For a cyclic charge, you can just leave the 15V connected for however many hours it needs for a full charge, then switch off.
The15V supply needs to be current limited to below the battery maximum charge current - often quite low with small sealed batteries.
Simply reaching full voltage does not mean the battery is full; you need to monitor current as well.
First the voltage goes up, then the current starts to drop.
The battery is only somewhere around half to 2/3 charged at that point.
The battery is considered full when the current drops to a small percentage of its AH capacity - so a good charger will allow you to select the battery size as well.
For standby charge (permanently on charge) you can use 13.8V - so add a couple of diodes in series with the charger.
More complex chargers use both, to give faster charge and less battery degradation; 14.8 until the current drops to a low level, then switch to 13.8 continuously as a float / maintenance charge
You could do that with a second relay that shorts out the diodes.

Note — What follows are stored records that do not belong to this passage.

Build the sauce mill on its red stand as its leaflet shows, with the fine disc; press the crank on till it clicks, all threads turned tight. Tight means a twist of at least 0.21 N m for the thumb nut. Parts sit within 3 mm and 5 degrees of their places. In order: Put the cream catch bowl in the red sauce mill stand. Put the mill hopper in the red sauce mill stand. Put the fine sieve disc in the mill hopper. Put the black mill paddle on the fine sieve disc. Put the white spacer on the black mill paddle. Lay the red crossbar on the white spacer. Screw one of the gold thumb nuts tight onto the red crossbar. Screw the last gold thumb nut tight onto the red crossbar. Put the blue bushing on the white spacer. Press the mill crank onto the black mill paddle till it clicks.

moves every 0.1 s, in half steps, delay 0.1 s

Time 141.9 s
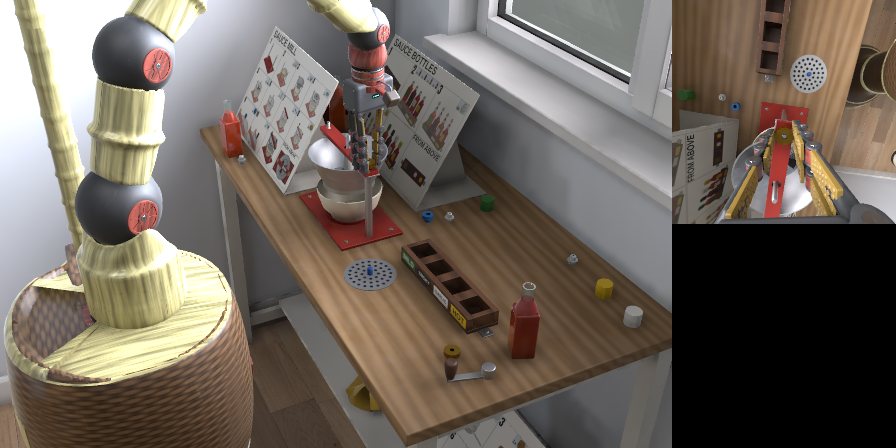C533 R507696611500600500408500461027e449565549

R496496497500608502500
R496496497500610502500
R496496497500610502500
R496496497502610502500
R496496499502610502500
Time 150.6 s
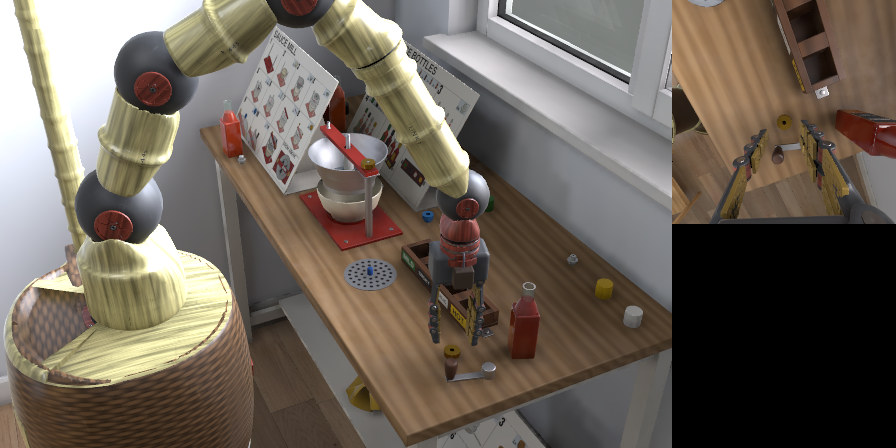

You could easily add a low value current sense resistor in the battery negative connection, giving a small positive voltage you could read with another PIC ADC input.
Use a series resistor from the shunt to the PIC pin and a small capacitor between ADC and 0V, to filter noise and protect the pin from spikes if the battery leads are shorted! Also a diode back to the PIC power to discharge the filter cap when power is lost.
Don't forget to also subtract that value from the overall voltage measurement, as well as doing the current calculation.